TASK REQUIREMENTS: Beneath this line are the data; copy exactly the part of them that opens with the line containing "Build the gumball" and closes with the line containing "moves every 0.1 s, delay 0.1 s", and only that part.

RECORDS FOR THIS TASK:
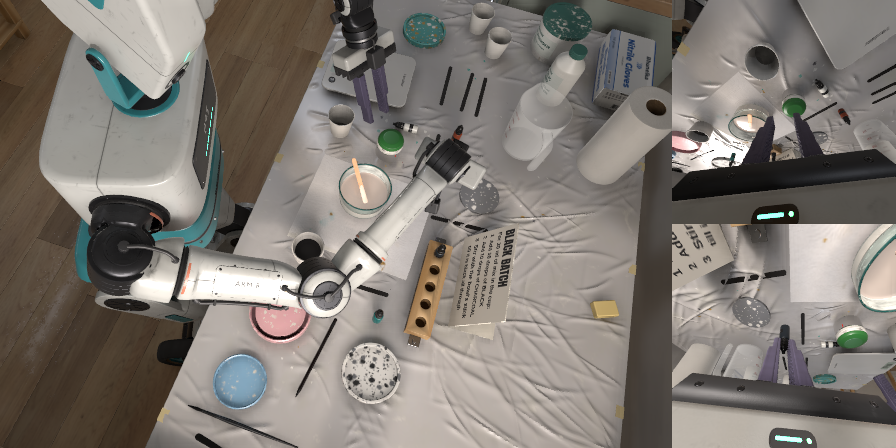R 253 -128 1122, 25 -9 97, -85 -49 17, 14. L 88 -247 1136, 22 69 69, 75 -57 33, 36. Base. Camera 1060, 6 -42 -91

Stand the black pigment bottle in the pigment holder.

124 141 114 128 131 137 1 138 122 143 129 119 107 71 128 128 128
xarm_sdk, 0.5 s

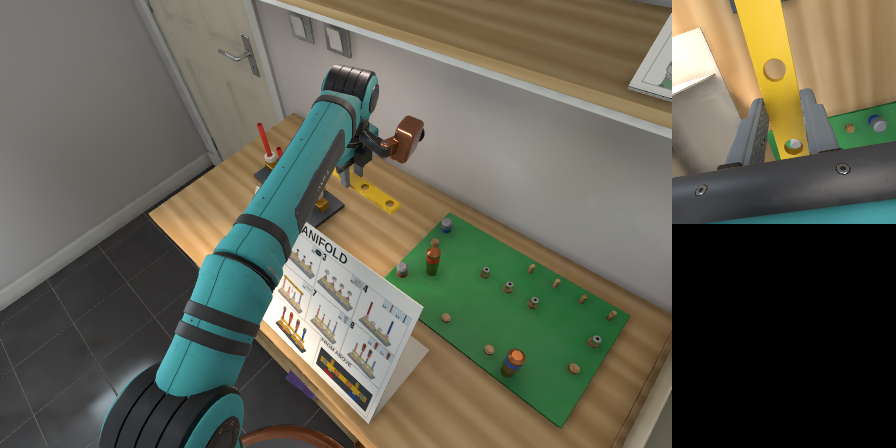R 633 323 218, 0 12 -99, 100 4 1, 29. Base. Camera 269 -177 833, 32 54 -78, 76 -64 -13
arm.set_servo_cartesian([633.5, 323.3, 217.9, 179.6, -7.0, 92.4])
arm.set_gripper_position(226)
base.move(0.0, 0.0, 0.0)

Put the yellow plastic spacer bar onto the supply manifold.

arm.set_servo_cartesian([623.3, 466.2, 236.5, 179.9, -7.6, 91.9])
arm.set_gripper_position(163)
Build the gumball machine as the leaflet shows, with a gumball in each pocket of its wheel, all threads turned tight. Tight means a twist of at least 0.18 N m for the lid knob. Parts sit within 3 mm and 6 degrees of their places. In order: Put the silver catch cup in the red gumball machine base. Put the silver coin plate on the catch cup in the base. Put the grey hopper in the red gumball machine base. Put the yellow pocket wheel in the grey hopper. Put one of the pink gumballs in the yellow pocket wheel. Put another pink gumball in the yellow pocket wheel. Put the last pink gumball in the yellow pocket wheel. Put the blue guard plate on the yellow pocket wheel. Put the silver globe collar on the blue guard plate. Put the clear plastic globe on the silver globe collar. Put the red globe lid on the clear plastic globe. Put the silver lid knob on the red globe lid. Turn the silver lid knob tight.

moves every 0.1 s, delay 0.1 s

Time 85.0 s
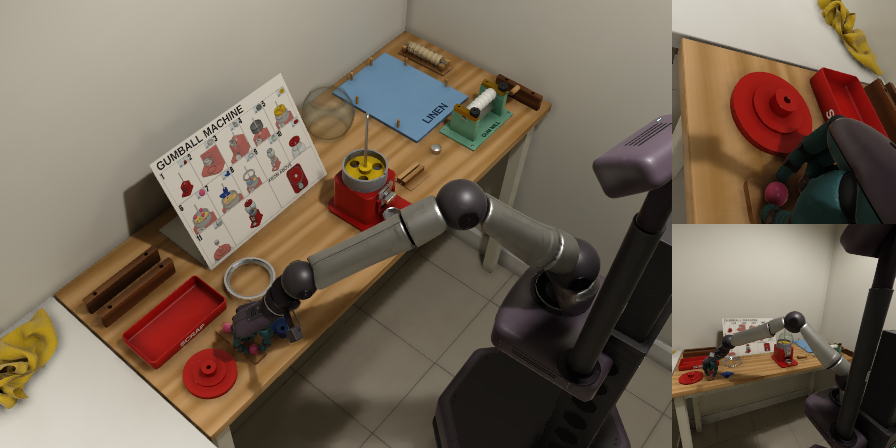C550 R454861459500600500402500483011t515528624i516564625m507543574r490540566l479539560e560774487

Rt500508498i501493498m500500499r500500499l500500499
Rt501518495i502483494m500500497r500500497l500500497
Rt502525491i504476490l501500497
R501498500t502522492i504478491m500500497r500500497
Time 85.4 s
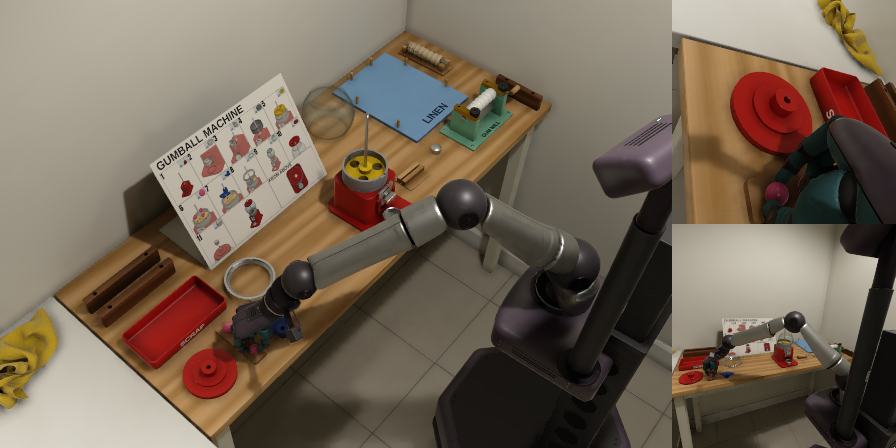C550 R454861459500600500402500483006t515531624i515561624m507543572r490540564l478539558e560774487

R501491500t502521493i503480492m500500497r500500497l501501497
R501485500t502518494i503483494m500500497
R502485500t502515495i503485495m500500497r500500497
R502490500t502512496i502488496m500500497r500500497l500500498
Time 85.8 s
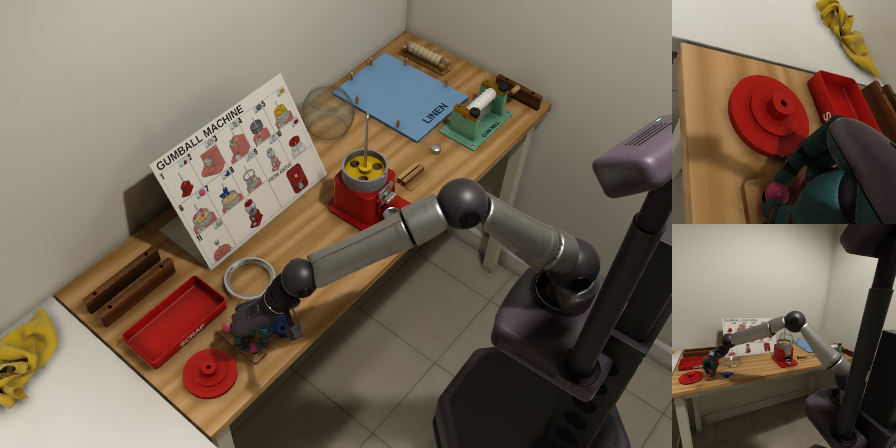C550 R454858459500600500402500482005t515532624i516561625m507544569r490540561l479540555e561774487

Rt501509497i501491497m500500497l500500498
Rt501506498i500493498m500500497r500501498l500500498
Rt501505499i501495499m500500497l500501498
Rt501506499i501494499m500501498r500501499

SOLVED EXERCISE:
Build the gumball machine as the leaflet shows, with a gumball in each pocket of its wheel, all threads turned tight. Tight means a twist of at least 0.18 N m for the lid knob. Parts sit within 3 mm and 6 degrees of their places. In order: Put the silver catch cup in the red gumball machine base. Put the silver coin plate on the catch cup in the base. Put the grey hopper in the red gumball machine base. Put the yellow pocket wheel in the grey hopper. Put one of the pink gumballs in the yellow pocket wheel. Put another pink gumball in the yellow pocket wheel. Put the last pink gumball in the yellow pocket wheel. Put the blue guard plate on the yellow pocket wheel. Put the silver globe collar on the blue guard plate. Put the clear plastic globe on the silver globe collar. Put the red globe lid on the clear plastic globe. Put the silver lid knob on the red globe lid. Turn the silver lid knob tight.

moves every 0.1 s, delay 0.1 s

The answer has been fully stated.